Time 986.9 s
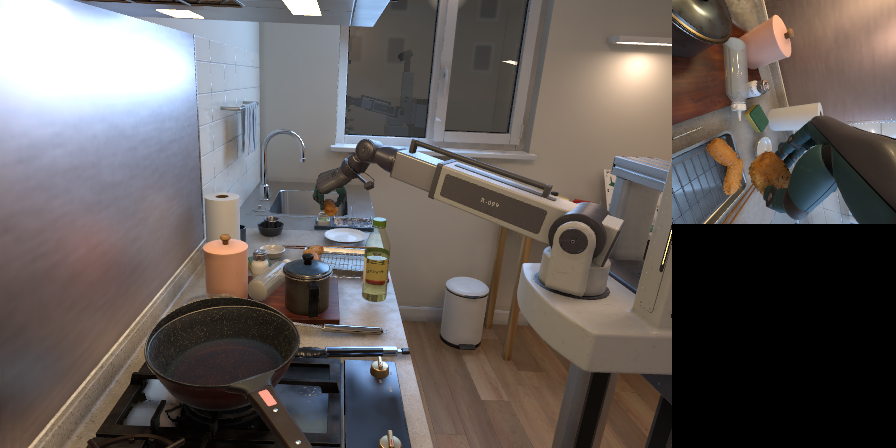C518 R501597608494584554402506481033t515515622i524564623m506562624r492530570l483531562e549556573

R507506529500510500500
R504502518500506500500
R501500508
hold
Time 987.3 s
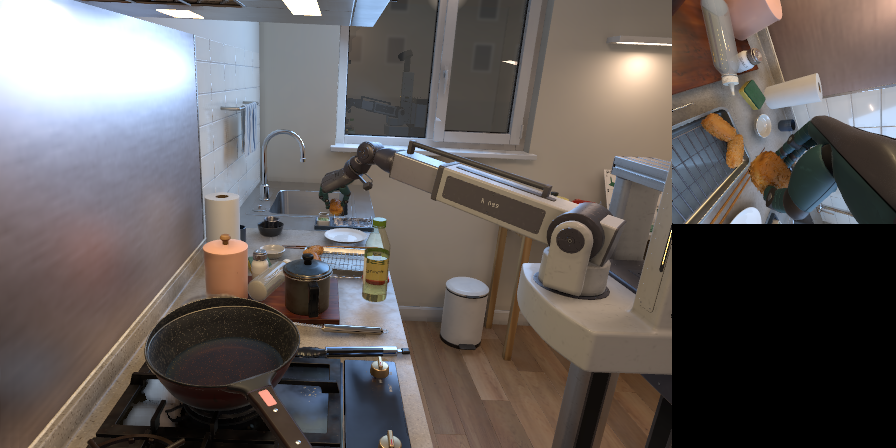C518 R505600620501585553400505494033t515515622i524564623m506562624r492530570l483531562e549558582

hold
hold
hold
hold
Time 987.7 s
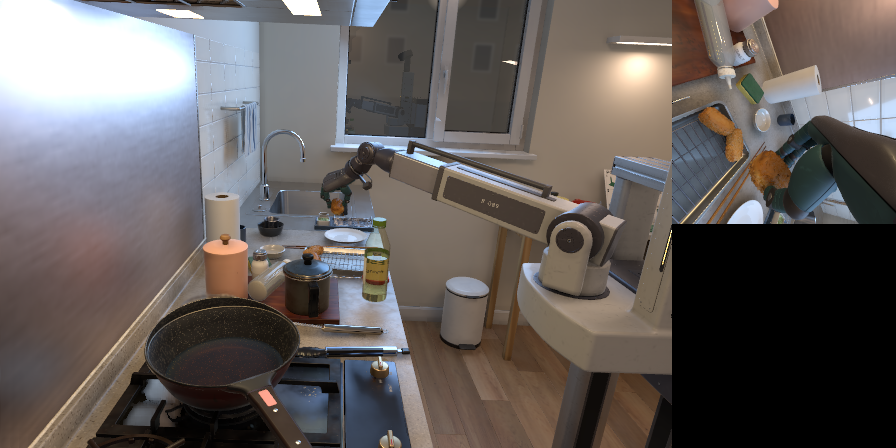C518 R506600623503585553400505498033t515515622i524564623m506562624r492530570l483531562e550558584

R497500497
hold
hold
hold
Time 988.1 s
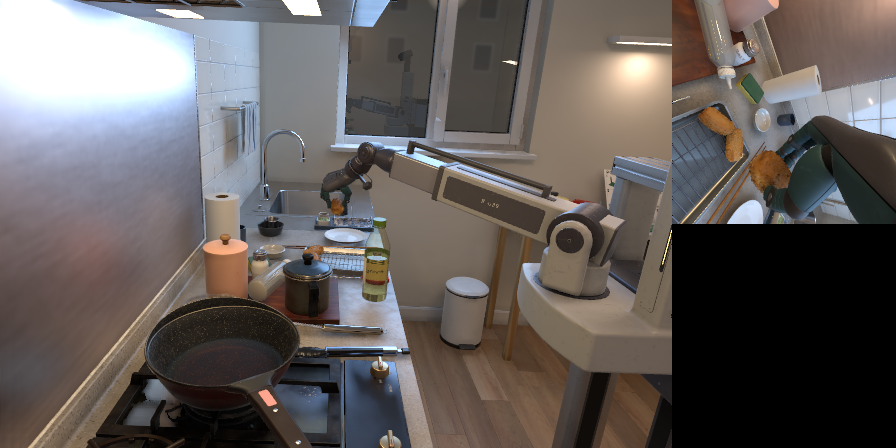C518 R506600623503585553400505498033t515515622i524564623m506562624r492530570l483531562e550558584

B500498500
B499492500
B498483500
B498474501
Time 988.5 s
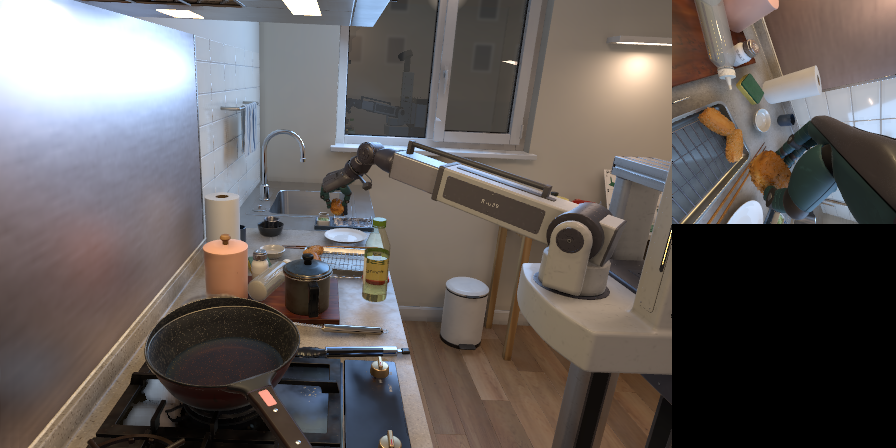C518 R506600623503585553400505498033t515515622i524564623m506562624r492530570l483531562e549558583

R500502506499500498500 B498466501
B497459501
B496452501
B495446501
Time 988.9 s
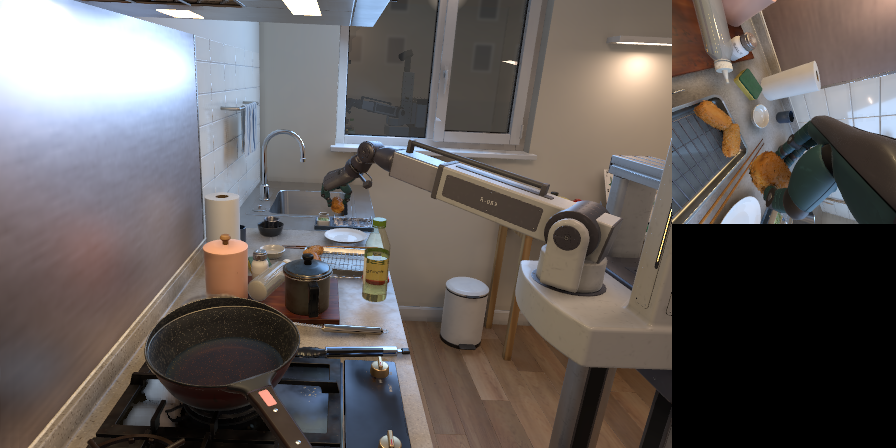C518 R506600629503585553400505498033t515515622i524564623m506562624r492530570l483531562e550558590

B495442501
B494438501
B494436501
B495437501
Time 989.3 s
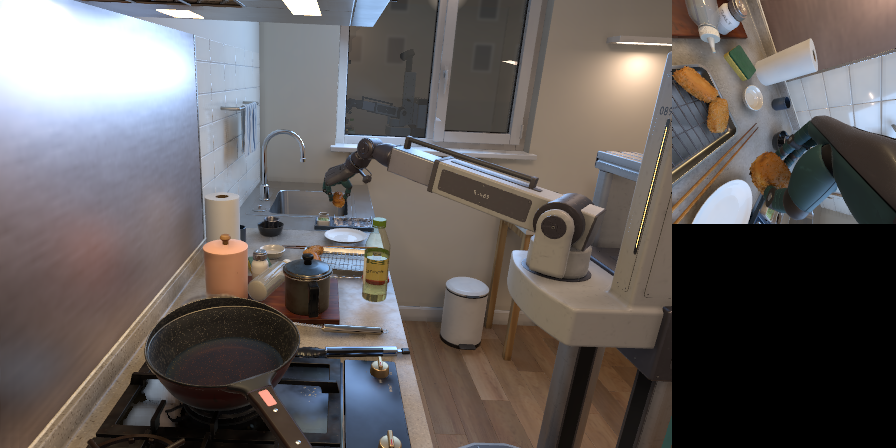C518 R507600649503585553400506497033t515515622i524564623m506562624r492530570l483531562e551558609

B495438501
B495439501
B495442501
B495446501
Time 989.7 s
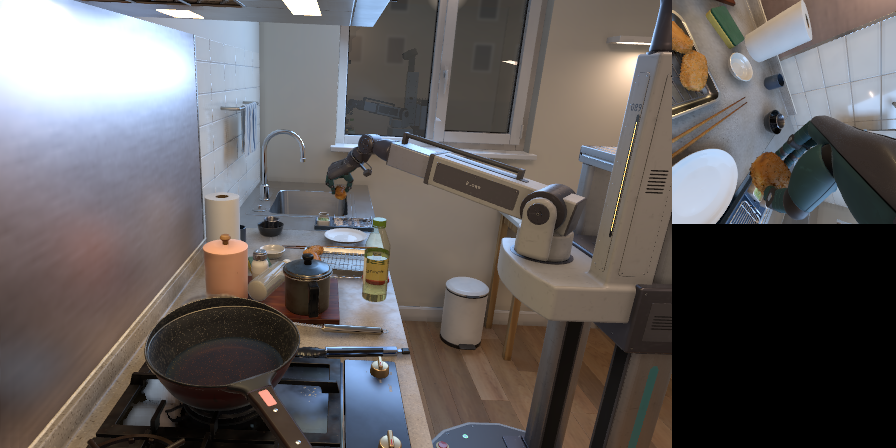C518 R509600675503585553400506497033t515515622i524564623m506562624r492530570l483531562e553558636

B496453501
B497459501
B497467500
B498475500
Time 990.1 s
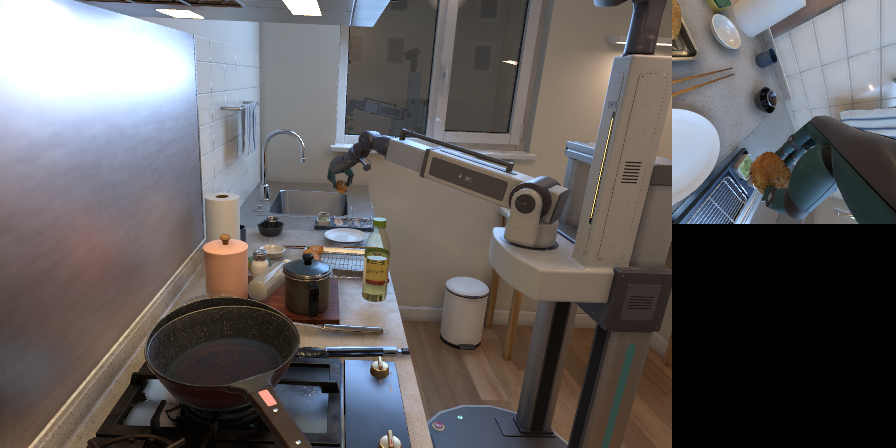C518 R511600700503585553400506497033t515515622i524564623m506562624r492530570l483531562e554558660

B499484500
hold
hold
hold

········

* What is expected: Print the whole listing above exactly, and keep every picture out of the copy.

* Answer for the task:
Time 986.9 s
C518 R501597608494584554402506481033t515515622i524564623m506562624r492530570l483531562e549556573

R507506529500510500500
R504502518500506500500
R501500508
hold
Time 987.3 s
C518 R505600620501585553400505494033t515515622i524564623m506562624r492530570l483531562e549558582

hold
hold
hold
hold
Time 987.7 s
C518 R506600623503585553400505498033t515515622i524564623m506562624r492530570l483531562e550558584

R497500497
hold
hold
hold
Time 988.1 s
C518 R506600623503585553400505498033t515515622i524564623m506562624r492530570l483531562e550558584

B500498500
B499492500
B498483500
B498474501
Time 988.5 s
C518 R506600623503585553400505498033t515515622i524564623m506562624r492530570l483531562e549558583

R500502506499500498500 B498466501
B497459501
B496452501
B495446501
Time 988.9 s
C518 R506600629503585553400505498033t515515622i524564623m506562624r492530570l483531562e550558590

B495442501
B494438501
B494436501
B495437501
Time 989.3 s
C518 R507600649503585553400506497033t515515622i524564623m506562624r492530570l483531562e551558609

B495438501
B495439501
B495442501
B495446501
Time 989.7 s
C518 R509600675503585553400506497033t515515622i524564623m506562624r492530570l483531562e553558636

B496453501
B497459501
B497467500
B498475500
Time 990.1 s
C518 R511600700503585553400506497033t515515622i524564623m506562624r492530570l483531562e554558660

B499484500
hold
hold
hold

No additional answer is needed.